Post by Ben » April 13th, 2015, 7:57 am

The ghost knight effect in Young Sherlock was actually ILM's first CG effect, not Pixar, and it was supervised by Dennis Muren there.

I'm surprised you didn't know about the Genesis effect in STII...that's a pretty famous one, though this also predates Pixar so I'm surprised to see their name in the credits as they were still the Lucasfilm Computer Animation unit at the time. Maybe there was a move to change the name within the unit and it stuck?

Before Tron, The Black Hole used CG wireframe images for its opening titles, and these "grid"-like backgrounds were later repurposed for the lightcycle sequences in Tron.

Yes, the Disney and Pixar relationship goes way back to Pixar's beginnings, even before it if you consider Lasseter and Docter's training. That's why I have always felt Pixar is part and parcel of Disney (and I keep all the animated films together on my shelf), since Disney really did help them develop just as much as they contributed to the 1990s Disney films (there's a Pixar credit on all of those too).

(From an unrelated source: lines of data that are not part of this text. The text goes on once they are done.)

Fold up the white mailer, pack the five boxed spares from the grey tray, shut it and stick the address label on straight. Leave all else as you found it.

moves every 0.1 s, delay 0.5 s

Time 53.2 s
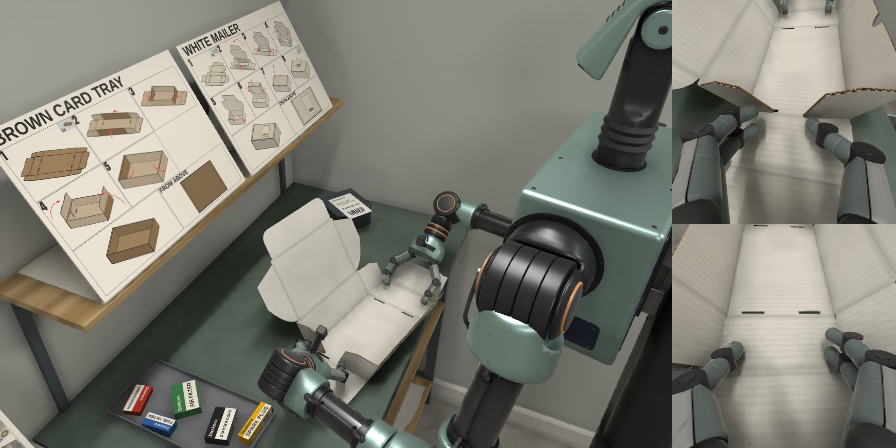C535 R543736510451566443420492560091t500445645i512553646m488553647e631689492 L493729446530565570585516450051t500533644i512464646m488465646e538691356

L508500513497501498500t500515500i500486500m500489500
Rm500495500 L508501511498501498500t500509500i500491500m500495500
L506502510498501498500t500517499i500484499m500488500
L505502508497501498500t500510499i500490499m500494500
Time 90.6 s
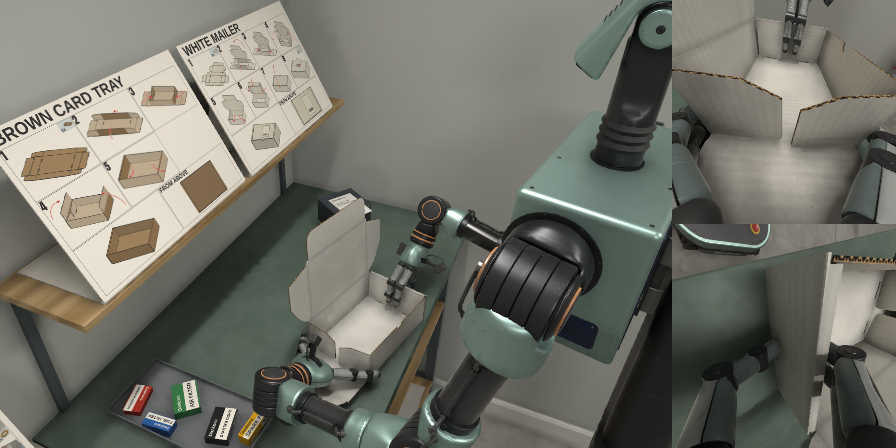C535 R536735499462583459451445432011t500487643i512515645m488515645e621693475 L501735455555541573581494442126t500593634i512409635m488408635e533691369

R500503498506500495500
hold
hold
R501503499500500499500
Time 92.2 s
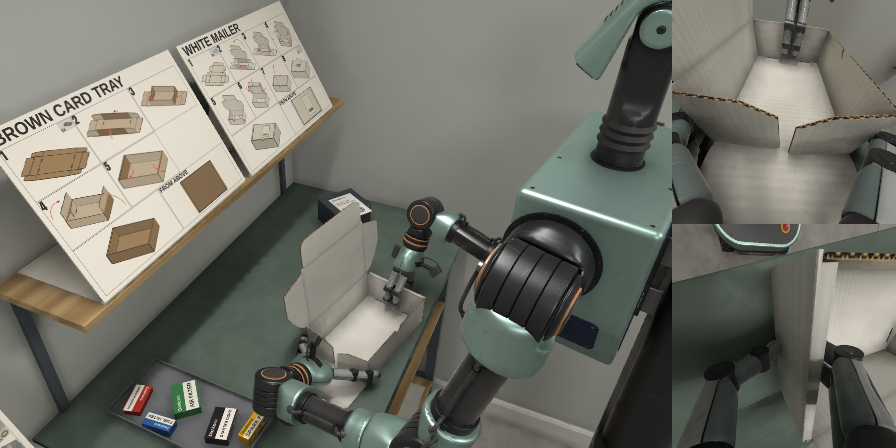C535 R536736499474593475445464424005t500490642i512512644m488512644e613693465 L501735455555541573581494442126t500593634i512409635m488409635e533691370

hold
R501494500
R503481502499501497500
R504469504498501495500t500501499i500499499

Renderman is Pixar's software, and it's been available to many other effects vendors for a good few years now. You'll see that logo in a great many films that haven't actually been animated by Pixar, but which use this rendering software.

Great Mouse Detective printed out the wireframes onto cels and then were ink and painted traditionally, while the same was done for the yellow cabs, Sykes' limo and Georgette's big stairs showtime finale in Oliver & Company and, surprisingly, only two shots in Mermaid (Ariel running down the stairs is the most obvious one) pretty much in the same way if more refined.

Rescuers Down Under was the first film to be completed in CAPs but output to film, so the first not to have any physical cel made, while Beauty And The Beast was the first to be stored digitally (although output to film too).

CAPs was augmented with Deep Canvas (aka CAPs 2.0) before everything went CG. When it came time for Princess/Frog and Pooh, the CAPs system had been mothballed for so long that they couldn't even read the files for the older 1990s features! To save expense, these films were completed on the same software everyone else (and DisneyToon, who were never allowed CAPs) was using: Toon Boom, created in the 1990s for all the other studios to compete with Disney.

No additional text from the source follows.